Wednesday 23 July 2014

Why You Need to Sign Up For a Special Search Dog Course ?


If you are considering adding a search dog to your team, make sure you also train your handlers on how to handle your canine companions. A special search dog course can provide you and your staff with the skills needed to handle a search dog and to maximize its effectiveness. Dogs are very effective team members, but in order to conduct thorough searches, they need to be handled properly.

Search dogs are rapidly growing in popularity. The military, police forces, school security teams, and others are adding dogs to their teams. The reason is simple: dogs can do things that we can't. For example, most dogs have an extraordinary sense of smell. While we humans have difficulty smelling coffee that's anywhere but right in front of our noses, a dog can literally smell bullets, or at least the gunpowder in a bullet, that a person is carrying.

A search dog can also pick up even the smallest amounts of drugs on a person. If students or employees are bringing drugs to school or to the office, a well-trained canine will be able to find the drugs. A special search dog course will provide your employees with the skills needed to manage the dog and to provide the support he or she needs to carry out her job.

Don't underestimate the need to train dog handlers. Search dogs can carry out their duties on their own. As Brad Croft states, “When it comes to search dogs, their handlers are vital for maximizing the effectiveness of the dog. It's a dynamic relationship, with dog helping handler and handler helping dog.”
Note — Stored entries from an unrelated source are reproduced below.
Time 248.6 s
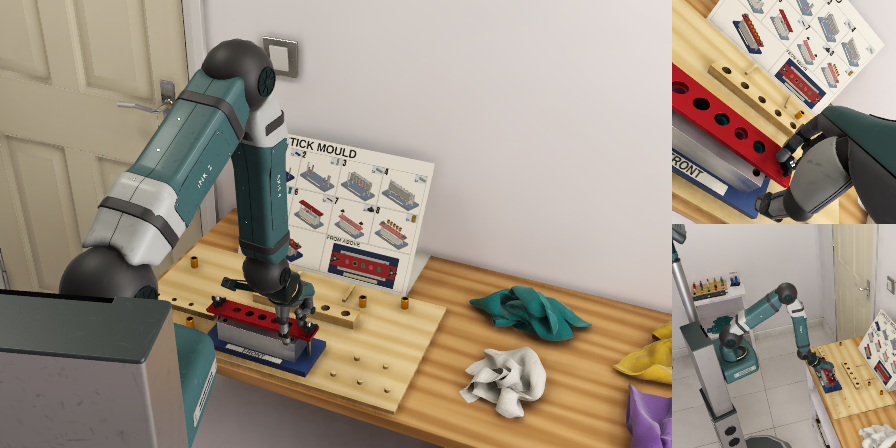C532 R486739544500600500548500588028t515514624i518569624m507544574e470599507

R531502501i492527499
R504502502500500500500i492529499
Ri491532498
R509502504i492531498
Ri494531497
Perhaps the most important thing a handler can do is to develop and carry out a search pattern. The handler will have to physically walk the dog to and around targets, such as people standing in line. Don't let us fool you; walking a search dog is no simple walk in the park. Each target must be evaluated and each potential hiding spot uncovered.

Further, the experts running a special search dog course can teach handlers how to identify high-risk targets. A person might try to throw drugs or any other illicit substance out. He or she might also try to escape the search itself. Our search course will train handlers to keep an eye out for such activities, something that dogs themselves aren’treally capable of watching for.